Money Market Account
A money market account (MMA) is a hybrid of a savings and checking account at an FDIC-insured bank or credit union. Like a savings account, an MMA pays a (usually) higher APY than basic checking and is FDIC-insured up to $250,000 per depositor, per insured bank, per ownership category. Like a checking account, an MMA typically allows limited check writing, debit card access, and bill pay. Important distinction: a money market **account** is a bank deposit, FDIC-insured. A money market **fund** is a mutual fund, not FDIC-insured, regulated by the SEC. The two are often confused because the names sound nearly identical, but the consumer protections are different.
Current US money market account rates
Typical range across leading online money market accounts. Rates change frequently — verify the current rate at the institution before opening an account.
See top banks →Current rates at these banks may fall outside the range shown above — verify at the institution.
These are widely-recognized banks offering money market accounts. APYCalculator does not earn commissions on links from this site and is not affiliated with any of these institutions.
Why most online savers no longer need both an MMA and an HYSA. The historical advantage of MMAs over savings accounts was check-writing privilege. That advantage has eroded for two reasons. First, ACH transfers from online HYSAs typically settle in 1–3 business days and are free, removing most of the practical need to write a paper check from a savings account. Second, the Federal Reserve suspended Regulation D's six-transactions-per-month savings account withdrawal limit in April 2020, eliminating another reason to prefer an MMA's looser transaction rules. Many online HYSAs now offer the same effective transaction freedom as MMAs without the higher minimum balance requirements.
Where MMAs still make sense. Three cases. (1) Brick-and-mortar bank relationships where the MMA pays meaningfully more than the savings account at the same bank, and the saver values consolidating relationships at one institution. (2) Large balances where the bank's MMA tier structure rewards balances above $25,000 or $100,000 with materially higher APYs than the standard savings account. (3) Frequent check-writing for savings purposes — for example, paying contractors from a designated savings bucket — where you genuinely need physical checks rather than ACH or bill pay.

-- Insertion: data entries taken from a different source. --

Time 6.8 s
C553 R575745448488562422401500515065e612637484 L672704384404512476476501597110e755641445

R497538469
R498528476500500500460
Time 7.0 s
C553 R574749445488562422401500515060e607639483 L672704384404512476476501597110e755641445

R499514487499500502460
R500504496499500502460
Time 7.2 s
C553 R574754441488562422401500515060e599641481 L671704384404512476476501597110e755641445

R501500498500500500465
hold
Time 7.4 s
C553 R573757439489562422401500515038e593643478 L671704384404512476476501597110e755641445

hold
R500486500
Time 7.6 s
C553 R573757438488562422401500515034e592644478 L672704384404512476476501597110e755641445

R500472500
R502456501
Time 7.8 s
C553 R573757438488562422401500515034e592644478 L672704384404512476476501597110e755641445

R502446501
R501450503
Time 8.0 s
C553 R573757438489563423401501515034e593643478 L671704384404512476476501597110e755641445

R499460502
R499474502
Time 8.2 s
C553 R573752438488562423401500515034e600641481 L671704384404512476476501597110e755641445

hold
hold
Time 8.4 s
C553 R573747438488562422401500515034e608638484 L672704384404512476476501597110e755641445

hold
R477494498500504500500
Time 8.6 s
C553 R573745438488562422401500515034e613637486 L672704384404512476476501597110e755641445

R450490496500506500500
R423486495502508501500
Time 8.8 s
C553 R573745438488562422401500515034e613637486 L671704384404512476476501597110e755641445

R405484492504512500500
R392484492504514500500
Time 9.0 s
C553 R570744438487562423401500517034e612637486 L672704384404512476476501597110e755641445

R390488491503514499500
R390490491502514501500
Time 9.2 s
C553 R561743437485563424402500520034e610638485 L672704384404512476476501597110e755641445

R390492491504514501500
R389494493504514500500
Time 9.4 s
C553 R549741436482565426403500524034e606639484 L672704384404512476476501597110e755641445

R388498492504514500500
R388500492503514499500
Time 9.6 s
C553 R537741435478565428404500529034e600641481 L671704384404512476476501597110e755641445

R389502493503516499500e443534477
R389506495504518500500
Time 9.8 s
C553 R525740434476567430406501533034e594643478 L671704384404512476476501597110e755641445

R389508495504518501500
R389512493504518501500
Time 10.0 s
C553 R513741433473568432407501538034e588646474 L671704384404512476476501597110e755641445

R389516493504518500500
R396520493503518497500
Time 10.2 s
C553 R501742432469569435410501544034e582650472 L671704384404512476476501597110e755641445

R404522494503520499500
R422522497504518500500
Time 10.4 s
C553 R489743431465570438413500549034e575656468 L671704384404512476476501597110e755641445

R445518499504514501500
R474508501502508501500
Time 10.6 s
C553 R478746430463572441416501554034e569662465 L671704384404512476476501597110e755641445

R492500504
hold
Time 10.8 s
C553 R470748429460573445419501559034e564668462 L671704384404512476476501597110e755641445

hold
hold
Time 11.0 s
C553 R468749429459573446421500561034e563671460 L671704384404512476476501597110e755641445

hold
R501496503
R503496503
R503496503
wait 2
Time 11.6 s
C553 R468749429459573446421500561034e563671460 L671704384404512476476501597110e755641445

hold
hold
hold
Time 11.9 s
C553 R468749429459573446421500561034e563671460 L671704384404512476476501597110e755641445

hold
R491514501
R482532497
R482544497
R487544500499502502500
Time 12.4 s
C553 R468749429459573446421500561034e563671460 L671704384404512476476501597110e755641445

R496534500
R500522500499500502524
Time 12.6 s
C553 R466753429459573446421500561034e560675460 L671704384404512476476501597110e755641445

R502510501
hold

The tier structure problem. Many MMAs use balance tiers: a base APY below $10,000, a higher APY between $10,000 and $25,000, and the highest "headline" APY only above $25,000 or $100,000. Always compute the effective APY on your actual balance, not the headline number. A 4.75% APY that only applies to balances above $100,000 may earn you 2.50% blended on a $20,000 balance.
MMA vs MMF — a real distinction. MMAs are deposits at a bank; the bank owes you the money, and the FDIC insures the obligation up to $250,000. MMFs are mutual funds that hold short-term debt instruments; you own a share of the fund's assets, no FDIC insurance applies, and (rare but real) the fund's net asset value can drop below $1.00 per share — this is called "breaking the buck." Reserve Primary Fund did this in 2008. MMFs typically pay a higher yield than MMAs for this additional risk.